Bruckner: Sinfonie Nr. 8 c-Moll – Werk und Einspielungen
Die Entstehung
Der Karajan-Biograph Richard Osborne hat es trefflich formuliert:
"Bruckners Achte ist so etwas wie der Mount Everest unter den Sinfonien des 19. Jahrhunderts." (Osborne, Richard: Karajan dirigiert Bruckner und Ouvertüren der deutschen Romantik. Begleittext zur Karajan-Aufnahme 1957, EMI 2005)
Tatsächlich ist die letzte vollendete Symphonie Bruckners von einem Umriss, wie nichts vor ihr. Ich will jetzt nicht allzu viel zur Entstehung sagen, schließlich steht das in (fast) jedem Begleitheft. Aber ein bisschen muss schon sein.[Blockierte Grafik: http://www.das-klassikforum.de/images/smilies/biggrin.gif]
Bruckner begann die Arbeit an seiner Achten im Juli 1884 und schloss die Rohfassung im August 1885 ab. Es begann die Orchestrierung, die er am 03. Juli 1887 abschloss.
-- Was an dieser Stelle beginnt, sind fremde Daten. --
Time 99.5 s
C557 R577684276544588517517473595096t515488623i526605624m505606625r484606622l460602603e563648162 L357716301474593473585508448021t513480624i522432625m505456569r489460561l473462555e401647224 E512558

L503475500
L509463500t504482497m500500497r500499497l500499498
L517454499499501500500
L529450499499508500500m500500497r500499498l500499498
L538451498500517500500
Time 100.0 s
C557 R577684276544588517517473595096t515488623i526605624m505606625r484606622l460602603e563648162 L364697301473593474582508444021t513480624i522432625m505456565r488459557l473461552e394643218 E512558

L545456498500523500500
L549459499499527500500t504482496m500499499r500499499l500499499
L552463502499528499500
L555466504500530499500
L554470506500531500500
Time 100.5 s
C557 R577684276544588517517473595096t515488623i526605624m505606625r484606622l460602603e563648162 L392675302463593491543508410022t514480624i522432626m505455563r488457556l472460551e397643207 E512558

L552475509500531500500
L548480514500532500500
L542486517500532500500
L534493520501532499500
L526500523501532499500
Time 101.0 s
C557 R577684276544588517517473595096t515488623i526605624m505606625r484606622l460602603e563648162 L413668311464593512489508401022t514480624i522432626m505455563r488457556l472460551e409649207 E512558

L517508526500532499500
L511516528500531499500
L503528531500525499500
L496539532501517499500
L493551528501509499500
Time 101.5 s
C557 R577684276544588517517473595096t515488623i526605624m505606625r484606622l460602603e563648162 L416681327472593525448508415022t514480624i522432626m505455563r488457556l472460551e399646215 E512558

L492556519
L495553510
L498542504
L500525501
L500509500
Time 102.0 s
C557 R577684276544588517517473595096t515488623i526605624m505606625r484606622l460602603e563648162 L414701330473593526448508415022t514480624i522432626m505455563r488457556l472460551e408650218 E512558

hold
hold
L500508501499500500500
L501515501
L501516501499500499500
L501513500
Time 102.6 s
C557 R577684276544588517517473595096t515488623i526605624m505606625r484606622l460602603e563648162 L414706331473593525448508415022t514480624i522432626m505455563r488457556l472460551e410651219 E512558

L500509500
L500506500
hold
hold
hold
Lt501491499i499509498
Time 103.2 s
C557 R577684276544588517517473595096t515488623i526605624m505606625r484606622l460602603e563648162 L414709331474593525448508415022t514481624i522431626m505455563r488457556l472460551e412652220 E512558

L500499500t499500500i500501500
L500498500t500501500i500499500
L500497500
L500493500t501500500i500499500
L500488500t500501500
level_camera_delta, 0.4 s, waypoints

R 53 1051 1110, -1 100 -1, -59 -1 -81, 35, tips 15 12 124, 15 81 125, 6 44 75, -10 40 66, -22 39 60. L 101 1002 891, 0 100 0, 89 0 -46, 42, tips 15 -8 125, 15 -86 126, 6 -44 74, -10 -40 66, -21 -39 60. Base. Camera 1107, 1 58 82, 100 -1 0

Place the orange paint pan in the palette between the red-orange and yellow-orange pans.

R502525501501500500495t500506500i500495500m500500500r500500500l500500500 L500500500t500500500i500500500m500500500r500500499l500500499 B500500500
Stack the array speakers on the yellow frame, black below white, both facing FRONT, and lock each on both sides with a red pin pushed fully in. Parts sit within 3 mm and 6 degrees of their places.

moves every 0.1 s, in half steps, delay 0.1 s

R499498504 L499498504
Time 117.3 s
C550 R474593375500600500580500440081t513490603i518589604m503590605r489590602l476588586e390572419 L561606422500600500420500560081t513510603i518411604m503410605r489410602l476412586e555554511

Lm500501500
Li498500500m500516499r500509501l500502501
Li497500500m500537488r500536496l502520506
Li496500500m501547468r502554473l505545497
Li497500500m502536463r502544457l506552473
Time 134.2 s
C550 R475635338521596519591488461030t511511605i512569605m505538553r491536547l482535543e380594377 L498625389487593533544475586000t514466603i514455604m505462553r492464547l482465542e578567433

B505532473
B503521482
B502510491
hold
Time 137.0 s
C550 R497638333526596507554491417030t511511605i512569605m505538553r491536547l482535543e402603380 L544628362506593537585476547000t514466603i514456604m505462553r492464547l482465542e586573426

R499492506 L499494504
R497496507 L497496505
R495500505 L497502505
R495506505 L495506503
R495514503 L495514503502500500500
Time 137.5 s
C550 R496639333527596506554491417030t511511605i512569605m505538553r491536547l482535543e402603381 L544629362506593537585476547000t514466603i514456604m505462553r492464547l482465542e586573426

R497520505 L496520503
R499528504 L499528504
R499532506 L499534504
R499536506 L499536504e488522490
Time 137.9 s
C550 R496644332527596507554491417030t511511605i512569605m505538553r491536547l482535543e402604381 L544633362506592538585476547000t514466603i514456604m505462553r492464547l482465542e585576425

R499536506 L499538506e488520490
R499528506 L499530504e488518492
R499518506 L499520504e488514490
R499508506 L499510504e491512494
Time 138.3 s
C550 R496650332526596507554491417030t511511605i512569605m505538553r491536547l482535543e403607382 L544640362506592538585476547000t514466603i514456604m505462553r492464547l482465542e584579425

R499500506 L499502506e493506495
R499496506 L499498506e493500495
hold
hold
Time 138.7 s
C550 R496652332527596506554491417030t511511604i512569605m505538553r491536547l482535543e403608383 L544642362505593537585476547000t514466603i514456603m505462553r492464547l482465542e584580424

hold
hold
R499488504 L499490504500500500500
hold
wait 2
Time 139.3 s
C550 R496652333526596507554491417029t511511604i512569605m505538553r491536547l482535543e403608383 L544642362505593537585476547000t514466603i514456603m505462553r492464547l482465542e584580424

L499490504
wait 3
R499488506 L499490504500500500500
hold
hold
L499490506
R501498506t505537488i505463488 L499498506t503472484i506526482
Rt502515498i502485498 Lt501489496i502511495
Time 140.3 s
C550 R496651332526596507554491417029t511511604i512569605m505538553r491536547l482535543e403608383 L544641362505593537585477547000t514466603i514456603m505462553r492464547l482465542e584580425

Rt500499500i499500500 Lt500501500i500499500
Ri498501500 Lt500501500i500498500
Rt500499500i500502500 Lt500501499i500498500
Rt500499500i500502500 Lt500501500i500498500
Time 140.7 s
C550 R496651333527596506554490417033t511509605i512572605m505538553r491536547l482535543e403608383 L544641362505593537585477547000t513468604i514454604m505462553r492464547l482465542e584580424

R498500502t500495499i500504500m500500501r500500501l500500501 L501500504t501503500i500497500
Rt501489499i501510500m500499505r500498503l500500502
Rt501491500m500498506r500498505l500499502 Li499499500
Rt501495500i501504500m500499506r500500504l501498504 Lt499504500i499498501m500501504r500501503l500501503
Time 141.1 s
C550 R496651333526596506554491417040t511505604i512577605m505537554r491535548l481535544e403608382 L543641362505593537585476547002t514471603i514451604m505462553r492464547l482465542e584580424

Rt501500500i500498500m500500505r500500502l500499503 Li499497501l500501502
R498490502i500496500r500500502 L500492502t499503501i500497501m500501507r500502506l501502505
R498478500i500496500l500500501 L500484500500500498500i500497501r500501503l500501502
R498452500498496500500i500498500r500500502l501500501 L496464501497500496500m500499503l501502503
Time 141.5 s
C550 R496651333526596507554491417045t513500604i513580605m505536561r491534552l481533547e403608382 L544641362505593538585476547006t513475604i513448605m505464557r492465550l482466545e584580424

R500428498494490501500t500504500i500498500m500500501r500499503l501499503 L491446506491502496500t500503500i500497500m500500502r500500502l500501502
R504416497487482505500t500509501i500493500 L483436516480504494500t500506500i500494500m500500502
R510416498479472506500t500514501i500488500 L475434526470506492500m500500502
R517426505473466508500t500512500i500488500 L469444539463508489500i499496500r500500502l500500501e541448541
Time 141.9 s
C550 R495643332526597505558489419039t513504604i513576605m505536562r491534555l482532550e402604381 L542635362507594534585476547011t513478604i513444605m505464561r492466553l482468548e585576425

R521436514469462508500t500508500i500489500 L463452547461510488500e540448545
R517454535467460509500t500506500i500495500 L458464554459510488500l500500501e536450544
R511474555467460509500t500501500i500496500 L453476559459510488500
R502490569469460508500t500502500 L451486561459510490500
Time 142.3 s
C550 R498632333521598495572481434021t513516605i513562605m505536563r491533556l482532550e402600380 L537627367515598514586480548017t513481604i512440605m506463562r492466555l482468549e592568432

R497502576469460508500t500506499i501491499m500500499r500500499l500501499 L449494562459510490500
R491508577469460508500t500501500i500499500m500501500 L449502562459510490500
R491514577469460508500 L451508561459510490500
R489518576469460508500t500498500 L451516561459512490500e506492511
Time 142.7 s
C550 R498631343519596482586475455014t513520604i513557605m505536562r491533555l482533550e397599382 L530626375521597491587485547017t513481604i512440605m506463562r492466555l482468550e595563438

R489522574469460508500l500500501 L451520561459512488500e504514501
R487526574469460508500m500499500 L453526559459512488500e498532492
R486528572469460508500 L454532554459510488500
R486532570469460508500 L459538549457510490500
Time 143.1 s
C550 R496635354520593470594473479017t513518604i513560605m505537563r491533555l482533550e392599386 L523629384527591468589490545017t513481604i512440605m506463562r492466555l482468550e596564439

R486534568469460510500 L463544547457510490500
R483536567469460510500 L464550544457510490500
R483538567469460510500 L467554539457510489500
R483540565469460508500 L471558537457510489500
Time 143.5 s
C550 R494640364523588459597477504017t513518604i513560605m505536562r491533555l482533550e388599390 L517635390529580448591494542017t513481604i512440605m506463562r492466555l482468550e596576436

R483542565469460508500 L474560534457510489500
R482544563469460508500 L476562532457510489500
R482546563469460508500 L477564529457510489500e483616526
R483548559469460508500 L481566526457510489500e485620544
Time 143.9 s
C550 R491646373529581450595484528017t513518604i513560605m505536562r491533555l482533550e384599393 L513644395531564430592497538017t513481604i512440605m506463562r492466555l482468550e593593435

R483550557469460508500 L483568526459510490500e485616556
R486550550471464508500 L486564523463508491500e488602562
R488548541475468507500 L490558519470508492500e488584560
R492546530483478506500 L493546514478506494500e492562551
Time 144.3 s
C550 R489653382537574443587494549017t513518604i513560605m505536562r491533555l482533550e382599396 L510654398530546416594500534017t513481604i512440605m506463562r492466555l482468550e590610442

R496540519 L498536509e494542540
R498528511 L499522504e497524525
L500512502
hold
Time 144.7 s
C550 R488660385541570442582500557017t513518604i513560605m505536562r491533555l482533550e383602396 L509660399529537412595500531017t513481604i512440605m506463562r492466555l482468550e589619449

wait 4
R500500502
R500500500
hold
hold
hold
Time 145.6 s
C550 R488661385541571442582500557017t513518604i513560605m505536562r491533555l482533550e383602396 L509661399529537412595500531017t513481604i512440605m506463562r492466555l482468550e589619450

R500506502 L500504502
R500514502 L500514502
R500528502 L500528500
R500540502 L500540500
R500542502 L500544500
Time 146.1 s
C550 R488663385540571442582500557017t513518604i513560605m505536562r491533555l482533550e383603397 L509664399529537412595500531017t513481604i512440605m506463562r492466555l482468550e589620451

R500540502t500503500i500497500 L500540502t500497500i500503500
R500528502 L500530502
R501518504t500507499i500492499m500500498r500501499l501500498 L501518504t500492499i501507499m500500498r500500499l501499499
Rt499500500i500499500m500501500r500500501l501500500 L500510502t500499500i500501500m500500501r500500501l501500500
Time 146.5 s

Inzwischen hatte er auch die Gesamtanlage verändert, indem er die Position von Scherzo und Adagio tauschte. Im September desselben Jahres schickte Bruckner eine Kopie der Partitur an Hermann Levi, wobei die erhoffte Reaktion ausblieb.
Im März 1889 begann Bruckner eine Umarbeitung der Symphonie, die er im März 1890 abschloss. Nach einigen Startschwierigkeiten wurde die Symphonie dann 1892 veröffentlicht.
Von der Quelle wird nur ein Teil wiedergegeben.